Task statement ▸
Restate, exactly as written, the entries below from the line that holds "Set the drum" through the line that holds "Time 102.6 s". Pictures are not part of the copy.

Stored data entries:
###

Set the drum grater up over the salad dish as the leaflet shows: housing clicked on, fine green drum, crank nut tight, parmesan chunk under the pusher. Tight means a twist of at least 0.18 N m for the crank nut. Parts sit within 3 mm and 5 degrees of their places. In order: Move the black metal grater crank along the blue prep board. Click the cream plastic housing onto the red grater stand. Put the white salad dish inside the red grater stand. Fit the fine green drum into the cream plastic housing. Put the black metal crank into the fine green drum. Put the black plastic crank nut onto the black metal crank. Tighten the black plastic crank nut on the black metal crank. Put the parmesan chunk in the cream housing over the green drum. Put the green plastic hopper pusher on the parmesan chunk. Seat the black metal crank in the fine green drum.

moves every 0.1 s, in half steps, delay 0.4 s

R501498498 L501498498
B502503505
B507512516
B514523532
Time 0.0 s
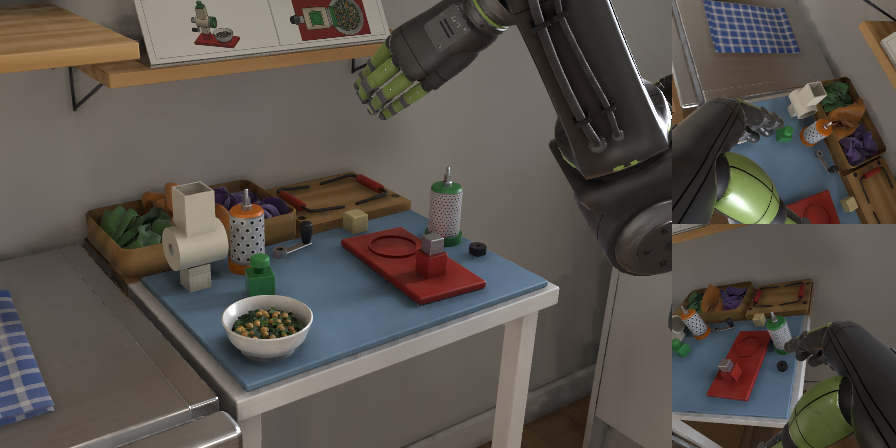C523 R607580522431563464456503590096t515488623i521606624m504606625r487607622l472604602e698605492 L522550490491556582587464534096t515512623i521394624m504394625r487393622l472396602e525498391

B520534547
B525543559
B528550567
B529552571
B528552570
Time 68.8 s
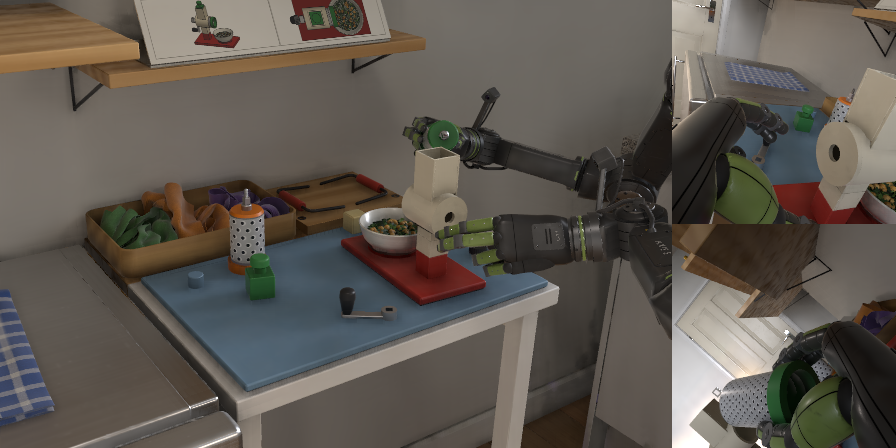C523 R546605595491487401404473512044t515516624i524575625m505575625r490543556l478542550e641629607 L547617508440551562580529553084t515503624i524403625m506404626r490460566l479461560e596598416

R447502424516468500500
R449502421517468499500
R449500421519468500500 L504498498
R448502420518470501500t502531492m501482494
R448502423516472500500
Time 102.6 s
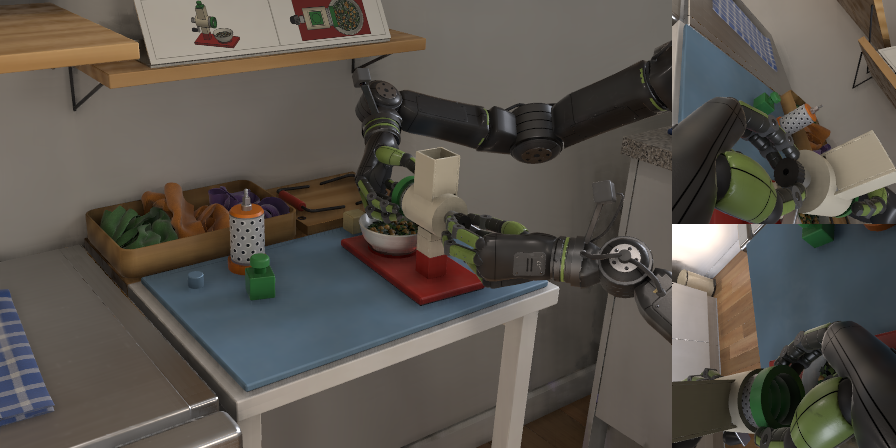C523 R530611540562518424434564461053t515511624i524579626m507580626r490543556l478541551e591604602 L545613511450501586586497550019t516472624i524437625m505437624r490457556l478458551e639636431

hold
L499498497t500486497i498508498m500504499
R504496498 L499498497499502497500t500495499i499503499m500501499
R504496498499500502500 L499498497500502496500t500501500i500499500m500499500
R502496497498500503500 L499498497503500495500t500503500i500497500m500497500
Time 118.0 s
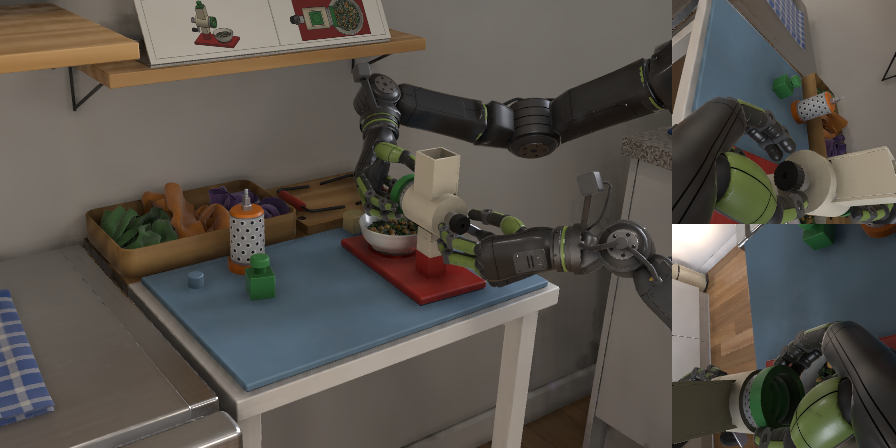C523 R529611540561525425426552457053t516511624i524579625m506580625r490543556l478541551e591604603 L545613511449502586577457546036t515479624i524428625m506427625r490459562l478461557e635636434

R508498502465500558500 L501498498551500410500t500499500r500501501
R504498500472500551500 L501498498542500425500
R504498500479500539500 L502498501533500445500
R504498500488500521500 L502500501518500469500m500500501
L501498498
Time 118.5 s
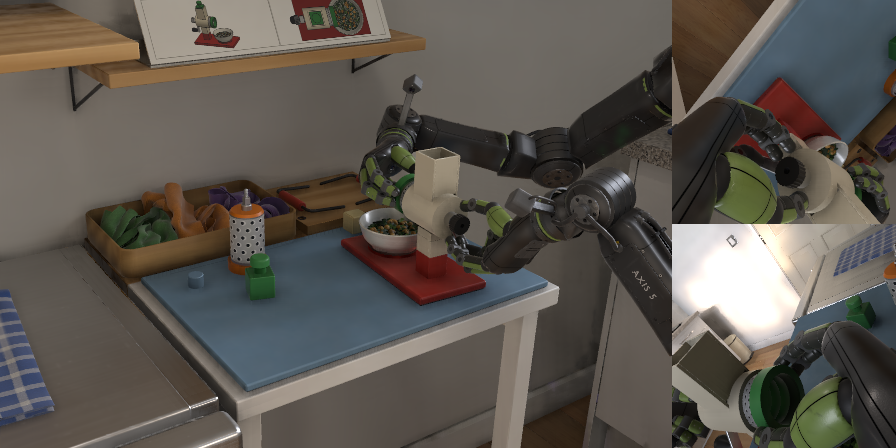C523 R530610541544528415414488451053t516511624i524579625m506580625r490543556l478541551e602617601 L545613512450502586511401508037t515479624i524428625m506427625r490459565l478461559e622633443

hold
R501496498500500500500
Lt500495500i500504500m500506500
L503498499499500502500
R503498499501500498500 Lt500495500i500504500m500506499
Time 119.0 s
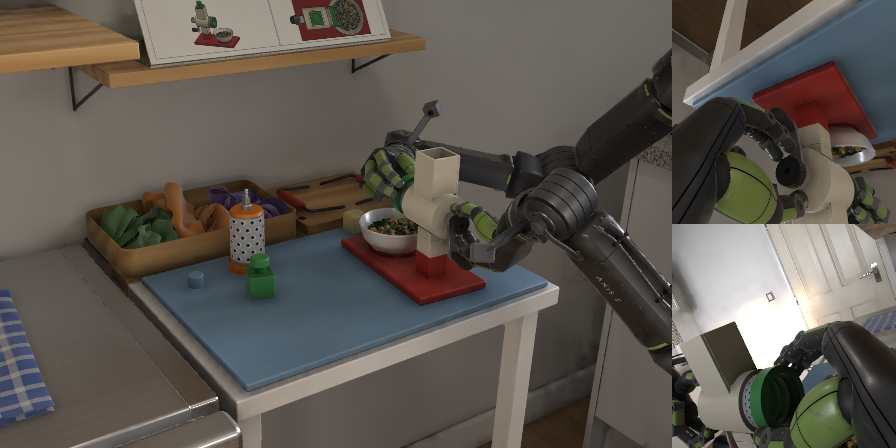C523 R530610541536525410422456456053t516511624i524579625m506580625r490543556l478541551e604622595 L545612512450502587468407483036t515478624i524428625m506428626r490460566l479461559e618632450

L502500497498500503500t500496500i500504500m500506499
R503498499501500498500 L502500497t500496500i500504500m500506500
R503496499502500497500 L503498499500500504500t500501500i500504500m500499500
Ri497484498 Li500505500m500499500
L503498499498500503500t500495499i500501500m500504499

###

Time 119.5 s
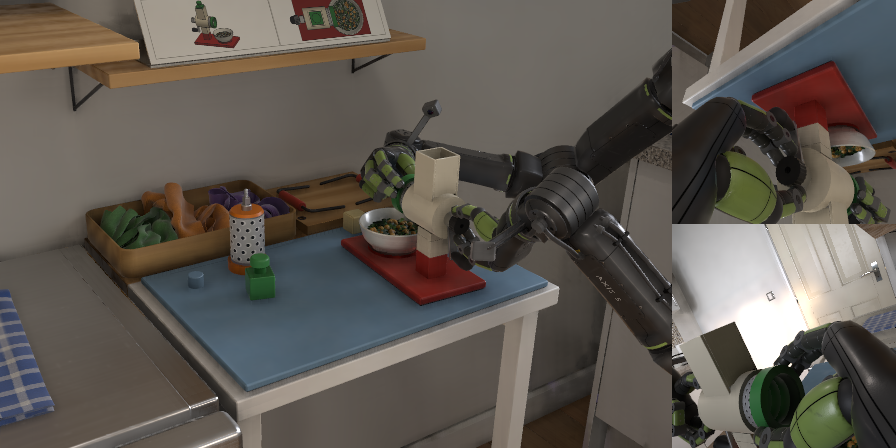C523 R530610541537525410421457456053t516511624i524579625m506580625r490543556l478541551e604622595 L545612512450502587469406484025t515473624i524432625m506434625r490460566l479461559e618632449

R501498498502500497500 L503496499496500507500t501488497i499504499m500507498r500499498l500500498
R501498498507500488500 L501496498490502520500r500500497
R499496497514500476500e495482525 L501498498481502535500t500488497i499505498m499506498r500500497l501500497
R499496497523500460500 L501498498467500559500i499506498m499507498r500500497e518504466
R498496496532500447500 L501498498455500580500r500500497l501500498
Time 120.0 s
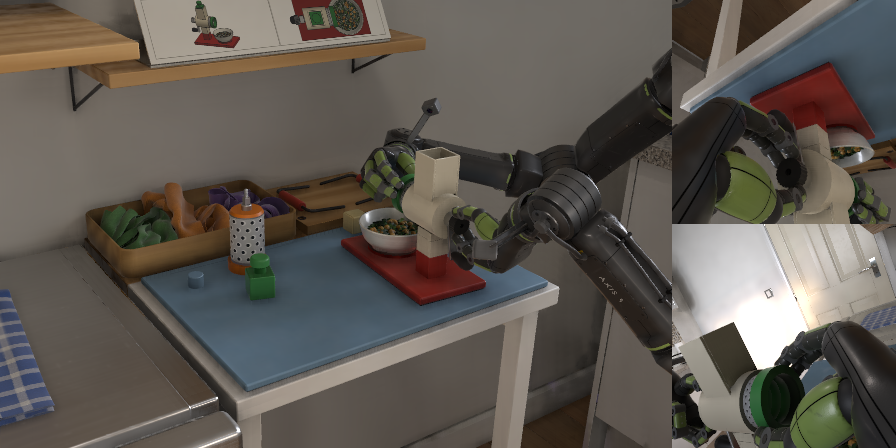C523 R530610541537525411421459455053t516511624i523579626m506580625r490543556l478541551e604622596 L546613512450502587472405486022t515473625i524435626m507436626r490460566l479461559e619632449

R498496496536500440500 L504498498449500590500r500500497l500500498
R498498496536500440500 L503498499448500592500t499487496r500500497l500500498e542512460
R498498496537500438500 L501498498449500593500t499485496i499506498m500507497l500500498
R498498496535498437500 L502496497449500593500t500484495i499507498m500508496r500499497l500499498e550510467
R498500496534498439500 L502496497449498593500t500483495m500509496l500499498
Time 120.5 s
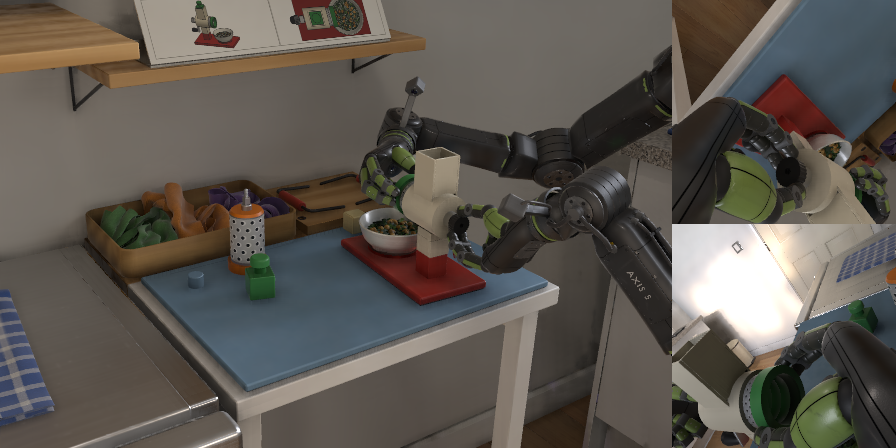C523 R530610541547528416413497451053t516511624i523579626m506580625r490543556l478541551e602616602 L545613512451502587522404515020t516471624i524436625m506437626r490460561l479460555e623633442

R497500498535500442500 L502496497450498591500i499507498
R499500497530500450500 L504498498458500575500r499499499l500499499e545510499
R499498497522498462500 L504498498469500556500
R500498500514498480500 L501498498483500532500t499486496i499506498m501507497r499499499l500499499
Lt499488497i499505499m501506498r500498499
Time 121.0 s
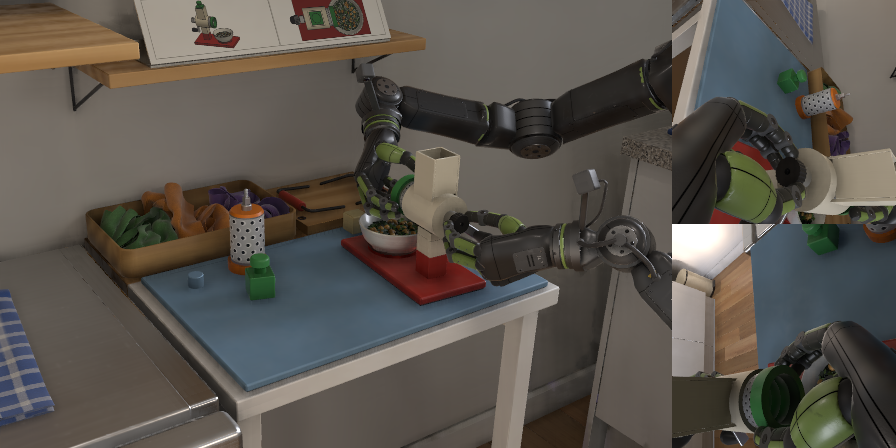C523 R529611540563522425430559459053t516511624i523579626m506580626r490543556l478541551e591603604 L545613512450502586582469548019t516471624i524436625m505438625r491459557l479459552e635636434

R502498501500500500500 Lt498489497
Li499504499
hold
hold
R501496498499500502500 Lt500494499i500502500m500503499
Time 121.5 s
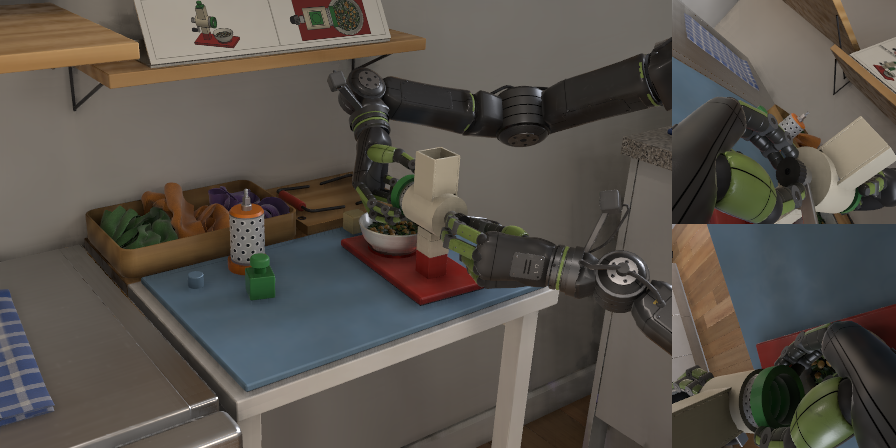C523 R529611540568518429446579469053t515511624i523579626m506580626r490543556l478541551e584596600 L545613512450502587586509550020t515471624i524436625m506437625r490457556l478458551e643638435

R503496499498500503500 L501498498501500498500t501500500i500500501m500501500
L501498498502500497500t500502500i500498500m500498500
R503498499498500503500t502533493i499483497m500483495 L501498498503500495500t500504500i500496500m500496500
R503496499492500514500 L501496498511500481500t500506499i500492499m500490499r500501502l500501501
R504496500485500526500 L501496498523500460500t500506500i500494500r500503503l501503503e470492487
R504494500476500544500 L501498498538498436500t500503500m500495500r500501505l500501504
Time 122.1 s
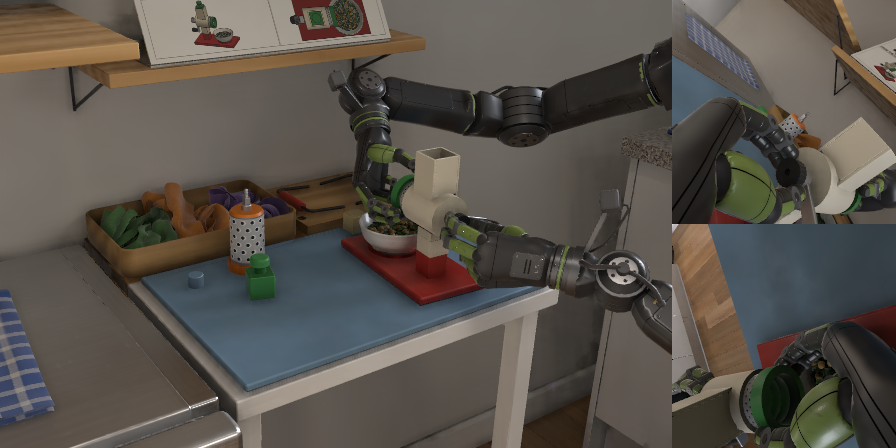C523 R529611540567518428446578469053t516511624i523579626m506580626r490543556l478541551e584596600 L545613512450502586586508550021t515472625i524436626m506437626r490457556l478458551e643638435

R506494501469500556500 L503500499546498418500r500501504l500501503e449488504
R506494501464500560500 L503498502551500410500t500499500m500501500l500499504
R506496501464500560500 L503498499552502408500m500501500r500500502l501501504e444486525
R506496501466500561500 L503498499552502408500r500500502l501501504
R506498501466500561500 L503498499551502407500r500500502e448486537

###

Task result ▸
Set the drum grater up over the salad dish as the leaflet shows: housing clicked on, fine green drum, crank nut tight, parmesan chunk under the pusher. Tight means a twist of at least 0.18 N m for the crank nut. Parts sit within 3 mm and 5 degrees of their places. In order: Move the black metal grater crank along the blue prep board. Click the cream plastic housing onto the red grater stand. Put the white salad dish inside the red grater stand. Fit the fine green drum into the cream plastic housing. Put the black metal crank into the fine green drum. Put the black plastic crank nut onto the black metal crank. Tighten the black plastic crank nut on the black metal crank. Put the parmesan chunk in the cream housing over the green drum. Put the green plastic hopper pusher on the parmesan chunk. Seat the black metal crank in the fine green drum.

moves every 0.1 s, in half steps, delay 0.4 s

R501498498 L501498498
B502503505
B507512516
B514523532
Time 0.0 s
C523 R607580522431563464456503590096t515488623i521606624m504606625r487607622l472604602e698605492 L522550490491556582587464534096t515512623i521394624m504394625r487393622l472396602e525498391

B520534547
B525543559
B528550567
B529552571
B528552570
Time 68.8 s
C523 R546605595491487401404473512044t515516624i524575625m505575625r490543556l478542550e641629607 L547617508440551562580529553084t515503624i524403625m506404626r490460566l479461560e596598416

R447502424516468500500
R449502421517468499500
R449500421519468500500 L504498498
R448502420518470501500t502531492m501482494
R448502423516472500500
Time 102.6 s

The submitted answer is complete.